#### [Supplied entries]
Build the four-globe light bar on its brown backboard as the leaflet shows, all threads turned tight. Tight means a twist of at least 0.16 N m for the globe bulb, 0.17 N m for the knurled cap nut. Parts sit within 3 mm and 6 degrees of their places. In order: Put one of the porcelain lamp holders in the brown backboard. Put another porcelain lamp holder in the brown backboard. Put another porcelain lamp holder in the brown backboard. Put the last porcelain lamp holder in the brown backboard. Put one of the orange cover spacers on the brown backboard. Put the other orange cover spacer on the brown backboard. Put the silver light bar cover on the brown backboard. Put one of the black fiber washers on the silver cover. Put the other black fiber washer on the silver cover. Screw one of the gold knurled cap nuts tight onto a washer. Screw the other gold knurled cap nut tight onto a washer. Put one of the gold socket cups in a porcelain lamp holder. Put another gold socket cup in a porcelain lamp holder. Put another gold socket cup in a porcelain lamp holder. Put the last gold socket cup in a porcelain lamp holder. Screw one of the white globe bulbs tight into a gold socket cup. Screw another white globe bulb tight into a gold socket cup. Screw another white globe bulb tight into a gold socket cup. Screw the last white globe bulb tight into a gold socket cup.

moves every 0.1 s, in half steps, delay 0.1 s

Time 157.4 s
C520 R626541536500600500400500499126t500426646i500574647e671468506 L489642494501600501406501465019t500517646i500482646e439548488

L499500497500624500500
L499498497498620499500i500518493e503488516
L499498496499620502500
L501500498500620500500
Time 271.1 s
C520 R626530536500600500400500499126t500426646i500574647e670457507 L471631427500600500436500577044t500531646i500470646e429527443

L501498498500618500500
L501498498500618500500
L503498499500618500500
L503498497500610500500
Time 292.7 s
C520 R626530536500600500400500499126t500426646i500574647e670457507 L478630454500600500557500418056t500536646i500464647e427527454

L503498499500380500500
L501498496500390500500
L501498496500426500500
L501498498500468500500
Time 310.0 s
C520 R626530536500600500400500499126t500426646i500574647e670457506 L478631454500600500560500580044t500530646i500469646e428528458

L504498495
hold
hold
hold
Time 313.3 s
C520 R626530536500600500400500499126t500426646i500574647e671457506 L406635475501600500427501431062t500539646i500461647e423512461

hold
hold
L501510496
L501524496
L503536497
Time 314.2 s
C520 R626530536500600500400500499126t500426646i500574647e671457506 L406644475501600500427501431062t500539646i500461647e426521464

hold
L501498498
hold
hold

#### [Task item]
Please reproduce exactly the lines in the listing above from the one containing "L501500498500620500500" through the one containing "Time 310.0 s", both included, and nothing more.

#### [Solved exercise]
L501500498500620500500
Time 271.1 s
C520 R626530536500600500400500499126t500426646i500574647e670457507 L471631427500600500436500577044t500531646i500470646e429527443

L501498498500618500500
L501498498500618500500
L503498499500618500500
L503498497500610500500
Time 292.7 s
C520 R626530536500600500400500499126t500426646i500574647e670457507 L478630454500600500557500418056t500536646i500464647e427527454

L503498499500380500500
L501498496500390500500
L501498496500426500500
L501498498500468500500
Time 310.0 s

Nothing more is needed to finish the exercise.